Computer technology has helped make great advances in medicine over the last decade. Practitioners now have new devices to train for medical emergencies.

SimMan speaks: "Oh, I can't breathe my chest hurts, help."

He talks. He breathes. SimMan is, in many ways, just like a real person, but not quite. He is a high-tech medical mannequin.

“The technology actually evolved out of flight simulation," explains Joe Huse, who works for Laerdal as a medical education specialist.

Joe Huse started working with flight simulators but now trains paramedics to work with the SimMan mannequin, made by the Laerdal medical company. High tech medical mannequins, like SimMan, have been refined over the past decade, thanks to computer software advances, and can simulate a wide range bodily functions.

Of the benefits, Joe says, “He can be treated. He has an airway that can be both normal and abnormal so he can develop adverse reactions to drugs. His tongue can swell and his vocal cords can close. He can go into respiratory arrest. He can go into cardiac failure. He can be resuscitated. Physicians can even practice doing a bronchoscophy on the airway because all the appropriate landmarks are there for doing bronchoscophy."

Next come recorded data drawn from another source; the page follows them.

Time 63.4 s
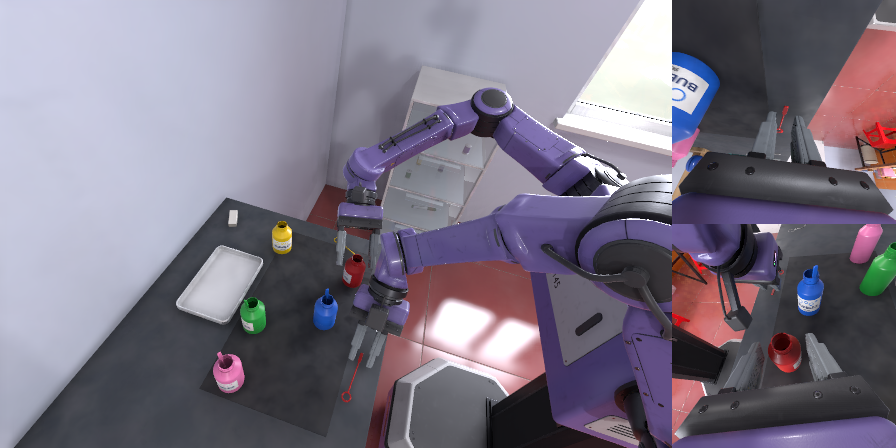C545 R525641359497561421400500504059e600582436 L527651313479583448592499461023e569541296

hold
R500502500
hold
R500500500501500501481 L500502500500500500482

It is estimated that more than 50,000 patients die each year from medical mistakes made by physicians and paramedics. The mannequins mean early mistakes by new medical practitioners can be corrected before live patients suffer, says paramedic Nick Kelly, with a fire and rescue squad near Washington, DC. "Instead of them learning on a real honest to God patient," he says, "they are learning on a mannequin, before they go out and do it in the real world."

But is there still a danger that the technology could distance providers from the human touch that real patients need? "There is not a mannequin in this world that you can teach people to have good bedside manner," notes Mr. Kelly.

Gary Fitzsimmons, a lab manager at Northern Virginia Community College, showed some mannequins that can help acclimate new paramedics to the type of shocking injuries that they may encounter. "As you can see this gentleman has a little bit of a problem, has some facial and head lacerations," he said, describing the mannequin's "injuries."

Using mannequins can soften the blow to trainees when they first see badly injured patients, said paramedic Tom Jarman. "If they see something early on and they don't know how to handle that situation without being prepared through education," he said, "you could lose a valuable provider. They are just so overwhelmed because emergency scenes can be overwhelming."

At least half of U.S. medical schools now use simulators to teach students.